Dessa forma, é muito comum, dentro das indústrias de calçados, os trabalhadores exercerem mais de uma função. A questão do desvio de função também é um fator determinante para a ocorrência dos acidentes e para as doenças relacionadas ao trabalho, uma vez que um trabalhador passa a realizar mais de uma função dentro das fábricas, mesmo não estando preparado, muitas vezes, para executar tal especialidade dentro da produção de calçados, colocando em risco a sua saúde.

Muitos trabalhadores que se acidentam ou são acometidos por doenças relacionadas ao trabalho, ao voltarem para a fábrica, depois de um afastamento, às vezes não voltam para a sua função, e acabam exercendo outras funções no processo de fabricação do sapato.

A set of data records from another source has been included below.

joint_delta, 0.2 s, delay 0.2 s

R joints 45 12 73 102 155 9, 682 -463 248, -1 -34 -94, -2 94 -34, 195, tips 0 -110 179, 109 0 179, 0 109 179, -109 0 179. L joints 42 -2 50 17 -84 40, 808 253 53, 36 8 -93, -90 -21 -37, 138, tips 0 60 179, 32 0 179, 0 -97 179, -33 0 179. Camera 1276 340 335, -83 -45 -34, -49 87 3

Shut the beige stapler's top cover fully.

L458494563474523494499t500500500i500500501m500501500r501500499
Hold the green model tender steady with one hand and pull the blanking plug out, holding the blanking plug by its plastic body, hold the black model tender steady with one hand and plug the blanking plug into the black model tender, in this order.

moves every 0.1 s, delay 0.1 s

A questão do adoecimento no trabalho também é um fator que contribui para a mudança de funções dentro da organização e, assim, o trabalhador passa a ter o conhecimento de outras funções, tornando-se um trabalhador polivalente. Como relatou a trabalhadora que realizou uma cirurgia na mão e precisou mudar de função, ainda continua exercendo outras atividades dentro da fábrica, mesmo que sejam aquelas que não necessitam de grandes esforços, devido ao problema nas mãos e à cirurgia a que se submeteu.

Sou revisora. Você olha a qualidade e os defeitos do sapato. Se tiver ruim você tira e manda arrumar. Se tiver bom, manda embora a peça. Eu conserto algum defeitinho do sapato, (...) se precisar fazer eu faço. Mas atualmente eu estou como revisora, porque já tem um funcionário adequado. (...) eu ponho na caixa, eu lustro, coloco calcanheira. Só que eu estou evitando porque minha mão, depois que eu fiz a cirurgia, eu evito fazer função repetitiva, porque o serviço que eu faço agora, o sapato é mais leve. Então, eu evito fazer força para não prejudicar minha mão (S. A. B.).

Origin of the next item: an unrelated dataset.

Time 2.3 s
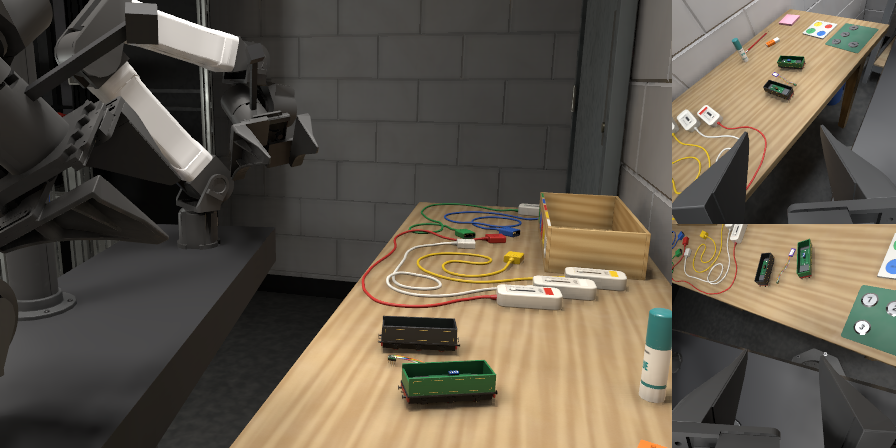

A polivalência exigida do trabalhador resulta na exploração e na intensificação do trabalho. A mudança de função dentro do processo do calçado pode ser, por um lado, positiva para o trabalhador, na medida em que ele tem oportunidades de crescimento dentro da fábrica, obtendo um cargo e um salário melhor e conhecimento de outras atividades do calçado, mas por outro lado, há a sobrecarga do trabalho, que se intensifica pelo fato de às vezes realizar mais de uma tarefa dentro da fábrica, pelas atividades serem repetitivas, realizadas em pé e isto gera um desgaste físico e psíquico no trabalhador. Assim, esse ritmo intenso desencadeia várias doenças no trabalhador, colocando sua vida em risco, estando sujeito à ocorrência de acidentes ou de alguma doença relacionada ao trabalho.